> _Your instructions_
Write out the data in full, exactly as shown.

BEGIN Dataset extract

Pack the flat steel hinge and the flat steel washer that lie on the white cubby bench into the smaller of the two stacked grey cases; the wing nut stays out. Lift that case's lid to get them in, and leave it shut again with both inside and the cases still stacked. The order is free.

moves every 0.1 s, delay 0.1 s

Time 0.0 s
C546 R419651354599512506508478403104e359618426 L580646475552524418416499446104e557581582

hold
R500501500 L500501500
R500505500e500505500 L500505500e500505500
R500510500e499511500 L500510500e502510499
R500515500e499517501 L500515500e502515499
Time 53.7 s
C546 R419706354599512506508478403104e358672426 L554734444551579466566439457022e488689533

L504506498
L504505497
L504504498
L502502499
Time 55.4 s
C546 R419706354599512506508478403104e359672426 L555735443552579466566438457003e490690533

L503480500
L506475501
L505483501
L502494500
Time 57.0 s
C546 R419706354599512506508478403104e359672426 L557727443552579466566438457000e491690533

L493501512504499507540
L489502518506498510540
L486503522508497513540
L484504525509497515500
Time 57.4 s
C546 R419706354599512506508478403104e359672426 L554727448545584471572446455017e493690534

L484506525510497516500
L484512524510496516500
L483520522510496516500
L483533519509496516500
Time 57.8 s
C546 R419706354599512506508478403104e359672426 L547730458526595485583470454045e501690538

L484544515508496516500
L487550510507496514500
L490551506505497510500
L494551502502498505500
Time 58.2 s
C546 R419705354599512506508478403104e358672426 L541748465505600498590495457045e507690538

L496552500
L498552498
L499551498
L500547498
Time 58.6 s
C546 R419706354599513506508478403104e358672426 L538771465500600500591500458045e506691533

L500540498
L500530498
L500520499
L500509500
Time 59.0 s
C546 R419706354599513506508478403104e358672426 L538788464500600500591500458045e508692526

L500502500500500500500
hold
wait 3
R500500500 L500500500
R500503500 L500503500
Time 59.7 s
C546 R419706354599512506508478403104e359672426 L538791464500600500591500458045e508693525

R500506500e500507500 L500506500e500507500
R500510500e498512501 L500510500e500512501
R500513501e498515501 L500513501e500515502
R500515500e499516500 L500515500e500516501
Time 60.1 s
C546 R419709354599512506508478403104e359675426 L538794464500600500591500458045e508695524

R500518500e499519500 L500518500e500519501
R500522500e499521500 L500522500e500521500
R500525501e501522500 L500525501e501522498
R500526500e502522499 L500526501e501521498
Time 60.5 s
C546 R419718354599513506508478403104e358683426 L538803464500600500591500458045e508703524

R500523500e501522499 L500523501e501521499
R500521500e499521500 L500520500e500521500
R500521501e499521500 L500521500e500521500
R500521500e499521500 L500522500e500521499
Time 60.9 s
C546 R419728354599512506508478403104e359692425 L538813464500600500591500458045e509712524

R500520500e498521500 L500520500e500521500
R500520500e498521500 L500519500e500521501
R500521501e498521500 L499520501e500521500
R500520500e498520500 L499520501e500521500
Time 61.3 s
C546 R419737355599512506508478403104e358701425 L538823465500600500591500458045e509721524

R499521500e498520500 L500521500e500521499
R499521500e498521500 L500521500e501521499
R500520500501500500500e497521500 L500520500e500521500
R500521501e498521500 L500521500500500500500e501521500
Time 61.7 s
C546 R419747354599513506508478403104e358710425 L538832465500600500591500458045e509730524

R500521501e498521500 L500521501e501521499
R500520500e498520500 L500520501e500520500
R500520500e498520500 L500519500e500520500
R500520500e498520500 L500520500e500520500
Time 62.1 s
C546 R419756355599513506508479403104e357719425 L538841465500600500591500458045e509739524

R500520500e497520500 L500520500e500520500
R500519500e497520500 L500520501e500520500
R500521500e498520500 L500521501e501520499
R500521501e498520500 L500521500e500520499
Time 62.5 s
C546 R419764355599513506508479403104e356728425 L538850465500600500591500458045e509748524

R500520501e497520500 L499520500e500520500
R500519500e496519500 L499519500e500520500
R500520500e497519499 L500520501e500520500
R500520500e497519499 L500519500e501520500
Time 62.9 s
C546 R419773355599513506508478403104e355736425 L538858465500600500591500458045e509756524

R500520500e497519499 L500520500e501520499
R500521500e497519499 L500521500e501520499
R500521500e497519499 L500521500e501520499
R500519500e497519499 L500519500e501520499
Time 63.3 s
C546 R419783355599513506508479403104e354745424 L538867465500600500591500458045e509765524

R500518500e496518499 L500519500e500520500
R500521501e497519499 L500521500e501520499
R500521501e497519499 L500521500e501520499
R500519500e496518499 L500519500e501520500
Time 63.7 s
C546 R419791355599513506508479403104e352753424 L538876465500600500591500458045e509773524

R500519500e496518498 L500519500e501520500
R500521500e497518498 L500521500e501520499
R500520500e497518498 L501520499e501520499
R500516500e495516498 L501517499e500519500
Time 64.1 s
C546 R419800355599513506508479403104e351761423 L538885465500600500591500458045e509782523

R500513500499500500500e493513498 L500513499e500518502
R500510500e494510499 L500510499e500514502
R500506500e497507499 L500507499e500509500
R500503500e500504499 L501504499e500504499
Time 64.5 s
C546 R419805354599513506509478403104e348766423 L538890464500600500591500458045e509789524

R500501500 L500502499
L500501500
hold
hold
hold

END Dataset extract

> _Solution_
Pack the flat steel hinge and the flat steel washer that lie on the white cubby bench into the smaller of the two stacked grey cases; the wing nut stays out. Lift that case's lid to get them in, and leave it shut again with both inside and the cases still stacked. The order is free.

moves every 0.1 s, delay 0.1 s

Time 0.0 s
C546 R419651354599512506508478403104e359618426 L580646475552524418416499446104e557581582

hold
R500501500 L500501500
R500505500e500505500 L500505500e500505500
R500510500e499511500 L500510500e502510499
R500515500e499517501 L500515500e502515499
Time 53.7 s
C546 R419706354599512506508478403104e358672426 L554734444551579466566439457022e488689533

L504506498
L504505497
L504504498
L502502499
Time 55.4 s
C546 R419706354599512506508478403104e359672426 L555735443552579466566438457003e490690533

L503480500
L506475501
L505483501
L502494500
Time 57.0 s
C546 R419706354599512506508478403104e359672426 L557727443552579466566438457000e491690533

L493501512504499507540
L489502518506498510540
L486503522508497513540
L484504525509497515500
Time 57.4 s
C546 R419706354599512506508478403104e359672426 L554727448545584471572446455017e493690534

L484506525510497516500
L484512524510496516500
L483520522510496516500
L483533519509496516500
Time 57.8 s
C546 R419706354599512506508478403104e359672426 L547730458526595485583470454045e501690538

L484544515508496516500
L487550510507496514500
L490551506505497510500
L494551502502498505500
Time 58.2 s
C546 R419705354599512506508478403104e358672426 L541748465505600498590495457045e507690538

L496552500
L498552498
L499551498
L500547498
Time 58.6 s
C546 R419706354599513506508478403104e358672426 L538771465500600500591500458045e506691533

L500540498
L500530498
L500520499
L500509500
Time 59.0 s
C546 R419706354599513506508478403104e358672426 L538788464500600500591500458045e508692526

L500502500500500500500
hold
wait 3
R500500500 L500500500
R500503500 L500503500
Time 59.7 s
C546 R419706354599512506508478403104e359672426 L538791464500600500591500458045e508693525

R500506500e500507500 L500506500e500507500
R500510500e498512501 L500510500e500512501
R500513501e498515501 L500513501e500515502
R500515500e499516500 L500515500e500516501
Time 60.1 s
C546 R419709354599512506508478403104e359675426 L538794464500600500591500458045e508695524

R500518500e499519500 L500518500e500519501
R500522500e499521500 L500522500e500521500
R500525501e501522500 L500525501e501522498
R500526500e502522499 L500526501e501521498
Time 60.5 s
C546 R419718354599513506508478403104e358683426 L538803464500600500591500458045e508703524

R500523500e501522499 L500523501e501521499
R500521500e499521500 L500520500e500521500
R500521501e499521500 L500521500e500521500
R500521500e499521500 L500522500e500521499
Time 60.9 s
C546 R419728354599512506508478403104e359692425 L538813464500600500591500458045e509712524

R500520500e498521500 L500520500e500521500
R500520500e498521500 L500519500e500521501
R500521501e498521500 L499520501e500521500
R500520500e498520500 L499520501e500521500
Time 61.3 s
C546 R419737355599512506508478403104e358701425 L538823465500600500591500458045e509721524

R499521500e498520500 L500521500e500521499
R499521500e498521500 L500521500e501521499
R500520500501500500500e497521500 L500520500e500521500
R500521501e498521500 L500521500500500500500e501521500
Time 61.7 s
C546 R419747354599513506508478403104e358710425 L538832465500600500591500458045e509730524

R500521501e498521500 L500521501e501521499
R500520500e498520500 L500520501e500520500
R500520500e498520500 L500519500e500520500
R500520500e498520500 L500520500e500520500
Time 62.1 s
C546 R419756355599513506508479403104e357719425 L538841465500600500591500458045e509739524

R500520500e497520500 L500520500e500520500
R500519500e497520500 L500520501e500520500
R500521500e498520500 L500521501e501520499
R500521501e498520500 L500521500e500520499
Time 62.5 s
C546 R419764355599513506508479403104e356728425 L538850465500600500591500458045e509748524

R500520501e497520500 L499520500e500520500
R500519500e496519500 L499519500e500520500
R500520500e497519499 L500520501e500520500
R500520500e497519499 L500519500e501520500
Time 62.9 s
C546 R419773355599513506508478403104e355736425 L538858465500600500591500458045e509756524

R500520500e497519499 L500520500e501520499
R500521500e497519499 L500521500e501520499
R500521500e497519499 L500521500e501520499
R500519500e497519499 L500519500e501520499
Time 63.3 s
C546 R419783355599513506508479403104e354745424 L538867465500600500591500458045e509765524

R500518500e496518499 L500519500e500520500
R500521501e497519499 L500521500e501520499
R500521501e497519499 L500521500e501520499
R500519500e496518499 L500519500e501520500
Time 63.7 s
C546 R419791355599513506508479403104e352753424 L538876465500600500591500458045e509773524

R500519500e496518498 L500519500e501520500
R500521500e497518498 L500521500e501520499
R500520500e497518498 L501520499e501520499
R500516500e495516498 L501517499e500519500
Time 64.1 s
C546 R419800355599513506508479403104e351761423 L538885465500600500591500458045e509782523

R500513500499500500500e493513498 L500513499e500518502
R500510500e494510499 L500510499e500514502
R500506500e497507499 L500507499e500509500
R500503500e500504499 L501504499e500504499
Time 64.5 s
C546 R419805354599513506509478403104e348766423 L538890464500600500591500458045e509789524

R500501500 L500502499
L500501500
hold
hold
hold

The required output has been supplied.